The interesting design from Muotri’s paper was that they used donated teeth from children with autism and Rett syndrome, both of which have impaired communication skills as a distinctive symptom and also from Williams syndrome children, a condition characterized by a hyper-sociable nature. People with Williams syndrome can be unable to restrain themselves from talking to complete strangers2. Layer V/VI cortical neurons derived from Williams syndrome were characterized by longer total dendrites, increased numbers of spines and synapses, aberrant calcium oscillation and altered network connectivity3.

The most important result of this study was that minibrains grown from stem cells from the teeth of children with autism showed fewer neural connections, whereas minibrains developed from children with Williams syndrome had an abnormally high number. When the cells came from the teeth of control children, without any of these syndromes, the minibrains showed a number of connections between the two ends.

ASD derived neurons formed fewer excitatory synapses and matured into defective neuronal networks with less bursting. Importantly, all ASD patients showed improved network strength after treatment with insulin growth factor 1 (IGF-1) (a drug that is currently in clinical trial for ASD), but the levels of improvement were unique to the patients, revealing a potential novel assay to prescreen patients for future clinical trials. Muotri has found that IGF1 can prompt minibrains derived from cells from children with Rett syndrome to make extra neural connections, a result that is being explored by other research groups into clinical trials in Rett syndrome.

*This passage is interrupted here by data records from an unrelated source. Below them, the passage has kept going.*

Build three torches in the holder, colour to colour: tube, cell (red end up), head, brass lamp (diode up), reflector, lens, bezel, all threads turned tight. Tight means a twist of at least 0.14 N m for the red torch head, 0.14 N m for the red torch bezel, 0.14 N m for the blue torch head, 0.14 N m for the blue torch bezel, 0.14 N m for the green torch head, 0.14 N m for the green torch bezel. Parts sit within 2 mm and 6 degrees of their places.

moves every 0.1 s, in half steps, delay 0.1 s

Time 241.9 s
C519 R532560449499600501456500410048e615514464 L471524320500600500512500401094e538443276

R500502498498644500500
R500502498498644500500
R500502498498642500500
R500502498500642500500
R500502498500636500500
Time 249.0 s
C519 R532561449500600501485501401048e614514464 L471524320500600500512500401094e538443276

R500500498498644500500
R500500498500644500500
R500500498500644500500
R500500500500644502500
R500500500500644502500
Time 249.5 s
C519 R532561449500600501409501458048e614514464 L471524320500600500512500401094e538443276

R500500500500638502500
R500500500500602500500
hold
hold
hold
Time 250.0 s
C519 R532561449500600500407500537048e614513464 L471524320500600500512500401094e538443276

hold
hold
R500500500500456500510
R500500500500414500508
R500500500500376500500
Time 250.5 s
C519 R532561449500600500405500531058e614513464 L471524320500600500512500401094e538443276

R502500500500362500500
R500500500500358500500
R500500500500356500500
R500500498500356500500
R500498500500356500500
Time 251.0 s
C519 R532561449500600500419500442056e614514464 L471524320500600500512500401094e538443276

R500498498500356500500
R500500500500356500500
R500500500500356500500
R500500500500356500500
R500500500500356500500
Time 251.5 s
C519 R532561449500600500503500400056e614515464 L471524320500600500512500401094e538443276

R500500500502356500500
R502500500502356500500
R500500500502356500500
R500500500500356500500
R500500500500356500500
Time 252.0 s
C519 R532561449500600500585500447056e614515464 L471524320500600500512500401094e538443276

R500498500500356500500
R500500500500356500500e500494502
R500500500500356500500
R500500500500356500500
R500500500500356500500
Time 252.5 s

The research team found that brain neurons from children with Williams syndrome showed many connections between the layers where neurons were organized whereas in the case of children with autism the connectivity pattern was much poorer, with a much more immature aspect. Muotri’s team then studied the brains donated by people with these disorders and postmortem analysis found a similar organizational model. The results of other research groups that also work with minibrains suggest that the brains of people with autism have an excessive number of inhibitory neurons, gabaergic cells that slow or diminish neuronal activity through the brain. The Muotri team found that neuronal progenitor cells derived from a cohort of iPSCs displayed increased proliferation and abnormal differentiation, consistent with the hypothesis about the origin of ASD. Their data support the hypothesis that proliferation of neural progenitor cells is tightly regulated during mammalian brain development and that abnormalities of proliferation can lead to the long-lasting differentiation abnormalities and defects seen in ASD.


  1. Marchetto MC, Belinson H, Tian Y, Freitas BC, Fu C, Vadodaria KC, Beltrao-Braga PC, Trujillo CA, Mendes APD, Padmanabhan K, Nunez Y, Ou J, Ghosh H, Wright R, Brennand KJ, Pierce K, Eichenfield L, Pramparo T, Eyler LT, Barnes CC, Courchesne E, Geschwind DH, Gage FH, Wynshaw-Boris A, Muotri AR (2017) Altered proliferation and networks in neural cells derived from idiopathic autistic individuals. Molecular Psychiatry 22: 820-835
  2. Coghlan A (2017) Mini-brains made from teeth help reveal what makes us sociable. New Scientist January 10.
  3. Chailangkarn T, Trujillo CA, Freitas BC, Hrvoj-Mihic B, Herai RH, Yu DX, Brown TT, Marchetto MC, Bardy C, McHenry L, Stefanacci L, Järvinen A, Searcy YM, DeWitt M, Wong W, Lai P, Ard MC, Hanson KL, Romero S, Jacobs B, Dale AM, Dai L, Korenberg JR, Gage FH, Bellugi U, Halgren E, Semendeferi K, Muotri AR (2016) A human neurodevelopmental model for Williams syndrome. Nature 536(7616): 338-343.